What RI focussed products do you have, and what strategies apply to these?
In terms of its responsible investment focus, MBA is dedicated to the execution of its ESG integration and engagement strategy across its Australian Equity, Asian Equity and Global Listed Infrastructure (GLI) products. We feel that by identifying and assessing ESG risks in the investment decision making process and by leveraging our role as shareholders, we can effect change.
Within our Australian Equity product mix, we also offer the Maple-Brown Abbott Responsible Investment Fund (RIF). MBA’s RIF product is an actively managed Australian share fund that delivers responsible investment through the adoption of an integration, engagement and negative screening strategy. The RIF leverages the resources, experience and expertise of MBA’s Australia equities team who manage A$4bn FUM as at 28 February 2020 across our Australian equities funds and mandate clients.
What drove you seek RIAA certification, and what value do you now derive from it?
RIAA certification is an industry recognised standard which allows investors to compare and contrast responsible investment options. The revised certification program launched in 2019, sets the benchmark for industry responsible investment expectations.
MBA have used the standards set in the revised certification program to improve the rigour of our ESG integration and engagement capabilities, across both our main stream and RIF responsible investment product offerings. This was particularly pertinent in the recent review of MBA’s ESG policy suite, which included the drafting of a standalone Climate Change policy, which were approved by our Board in December 2019.
Maple-Brown Abbott has been a strong supporter of ESG Research Australia for many years, with yourself leading the research and awards judging process. What is it in strong ESG research that you see as so important for our sector?
The ESGRA initiative strongly aligns with MBA’s values and investment philosophy. MBA conduct in-house, bottom-up stock analysis, and the availability and quality of ESG broker research is a valuable resource in both the ESG integration and engagement processes.

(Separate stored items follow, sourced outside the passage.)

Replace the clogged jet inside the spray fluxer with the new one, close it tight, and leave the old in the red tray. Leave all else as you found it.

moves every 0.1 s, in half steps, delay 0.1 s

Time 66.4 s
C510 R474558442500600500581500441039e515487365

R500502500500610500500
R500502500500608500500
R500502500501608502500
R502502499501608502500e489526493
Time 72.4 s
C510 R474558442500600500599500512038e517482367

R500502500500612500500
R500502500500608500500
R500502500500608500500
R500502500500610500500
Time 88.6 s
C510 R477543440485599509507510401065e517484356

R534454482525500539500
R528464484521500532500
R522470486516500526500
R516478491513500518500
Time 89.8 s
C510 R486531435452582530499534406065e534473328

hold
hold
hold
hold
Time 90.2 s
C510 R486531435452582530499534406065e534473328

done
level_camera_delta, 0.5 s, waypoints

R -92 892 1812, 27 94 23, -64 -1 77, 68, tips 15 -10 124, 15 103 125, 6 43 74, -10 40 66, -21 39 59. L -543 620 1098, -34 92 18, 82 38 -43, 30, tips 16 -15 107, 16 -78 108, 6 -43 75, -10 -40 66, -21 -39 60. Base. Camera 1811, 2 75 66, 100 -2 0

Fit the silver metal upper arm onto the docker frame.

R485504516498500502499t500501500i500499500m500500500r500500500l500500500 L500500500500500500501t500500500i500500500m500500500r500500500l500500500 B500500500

As a sector, ESG research has helped inform and educate investment professionals on responsible investment. It has been a catalyst for the incorporation of ESG into the investment industry and provides ongoing content for the incorporation of ESG in decision making and company engagement initiatives, including proxy voting. Good ESG broker research also challenges the investment industry to continue to evolve their ESG capabilities, and provides necessary support on this journey.
How does this research inform your own investment decisions?
MBA uses ESG broker research to inform our ESG investment decision making and engagement initiatives. ESG broker research assists in our ESG issue identification and materiality considerations and proposes frameworks to assess qualitative ESG issues and incorporate them into our assessment of company valuation. ESG broker research, and ESG client service, including corporate access, is used to prepare for company engagement initiatives, as a resource for proxy voting decision making, and as a tool to inform investment professionals’ training sessions.